All of lore.kernel.org
 help / color / mirror / Atom feed
From: Alex Williamson <alex.williamson@redhat.com>
To: "Dr. David Alan Gilbert" <dgilbert@redhat.com>
Cc: Kirti Wankhede <kwankhede@nvidia.com>,
	cjia@nvidia.com, kevin.tian@intel.com, ziye.yang@intel.com,
	changpeng.liu@intel.com, yi.l.liu@intel.com, mlevitsk@redhat.com,
	eskultet@redhat.com, cohuck@redhat.com,
	jonathan.davies@nutanix.com, eauger@redhat.com, aik@ozlabs.ru,
	pasic@linux.ibm.com, felipe@nutanix.com,
	Zhengxiao.zx@alibaba-inc.com, shuangtai.tst@alibaba-inc.com,
	Ken.Xue@amd.com, zhi.a.wang@intel.com, yan.y.zhao@intel.com,
	qemu-devel@nongnu.org, kvm@vger.kernel.org
Subject: Re: [PATCH v10 Kernel 1/5] vfio: KABI for migration interface for device state
Date: Mon, 6 Jan 2020 16:18:51 -0700	[thread overview]
Message-ID: <20200106161851.07871e28@w520.home> (raw)
In-Reply-To: <20200102182537.GK2927@work-vm>

On Thu, 2 Jan 2020 18:25:37 +0000
"Dr.

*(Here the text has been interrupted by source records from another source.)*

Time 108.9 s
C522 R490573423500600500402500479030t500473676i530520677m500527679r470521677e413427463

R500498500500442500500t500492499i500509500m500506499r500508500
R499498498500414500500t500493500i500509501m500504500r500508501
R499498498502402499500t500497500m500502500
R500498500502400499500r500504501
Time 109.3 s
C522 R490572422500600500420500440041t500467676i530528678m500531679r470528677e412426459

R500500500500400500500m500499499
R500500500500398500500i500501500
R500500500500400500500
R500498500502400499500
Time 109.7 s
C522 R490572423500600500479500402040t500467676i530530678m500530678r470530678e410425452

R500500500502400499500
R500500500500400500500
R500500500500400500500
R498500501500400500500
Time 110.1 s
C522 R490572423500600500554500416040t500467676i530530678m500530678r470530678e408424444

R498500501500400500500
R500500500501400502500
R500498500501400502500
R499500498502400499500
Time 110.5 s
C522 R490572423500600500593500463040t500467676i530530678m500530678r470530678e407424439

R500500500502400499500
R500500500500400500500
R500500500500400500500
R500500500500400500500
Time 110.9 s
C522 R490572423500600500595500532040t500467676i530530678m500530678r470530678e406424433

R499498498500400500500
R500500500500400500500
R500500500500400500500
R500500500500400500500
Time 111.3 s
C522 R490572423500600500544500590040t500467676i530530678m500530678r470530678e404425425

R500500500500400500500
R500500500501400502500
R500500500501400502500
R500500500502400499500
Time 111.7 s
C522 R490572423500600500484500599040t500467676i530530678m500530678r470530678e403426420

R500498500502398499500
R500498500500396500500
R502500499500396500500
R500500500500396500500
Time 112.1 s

David Alan Gilbert" <dgilbert@redhat.com> wrote:

> * Alex Williamson (alex.williamson@redhat.com) wrote:
> > On Fri, 20 Dec 2019 01:40:35 +0530
> > Kirti Wankhede <kwankhede@nvidia.com> wrote:
> >   
> > > On 12/19/2019 10:57 PM, Alex Williamson wrote:
> > > 
> > > <Snip>
> > >   
> 
> <snip>
> 
> > > 
> > > If device state it at pre-copy state (011b).
> > > Transition, i.e., write to device state as stop-and-copy state (010b) 
> > > failed, then by previous state I meant device should return pre-copy 
> > > state(011b), i.e. previous state which was successfully set, or as you 
> > > said current state which was successfully set.  
> > 
> > Yes, the point I'm trying to make is that this version of the spec
> > tries to tell the user what they should do upon error according to our
> > current interpretation of the QEMU migration protocol.  We're not
> > defining the QEMU migration protocol, we're defining something that can
> > be used in a way to support that protocol.  So I think we should be
> > concerned with defining our spec, for example my proposal would be: "If
> > a state transition fails the user can read device_state to determine the
> > current state of the device.  This should be the previous state of the
> > device unless the vendor driver has encountered an internal error, in
> > which case the device may report the invalid device_state 110b.  The
> > user must use the device reset ioctl in order to recover the device
> > from this state.  If the device is indicated in a valid device state
> > via reading device_state, the user may attempt to transition the device
> > to any valid state reachable from the current state."  
> 
> We might want to be able to distinguish between:
>   a) The device has failed and needs a reset
>   b) The migration has failed

I think the above provides this.  For Kirti's example above of
transitioning from pre-copy to stop-and-copy, the device could refuse
to transition to stop-and-copy, generating an error on the write() of
device_state.  The user re-reading device_state would allow them to
determine the current device state, still in pre-copy or failed.  Only
the latter would require a device reset.

> If some part of the devices mechanics for migration fail, but the device
> is otherwise operational then we should be able to decide to fail the
> migration without taking the device down, which might be very bad for
> the VM.
> Losing a VM during migration due to a problem with migration really
> annoys users; it's one thing the migration failing, but taking the VM
> out as well really gets to them.
> 
> Having the device automatically transition back to the 'running' state
> seems a bad idea to me; much better to tell the hypervisor and provide
> it with a way to clean up; for example, imagine a system with multiple
> devices that are being migrated, most of them have happily transitioned
> to stop-and-copy, but then the last device decides to fail - so now
> someone is going to have to take all of them back to running.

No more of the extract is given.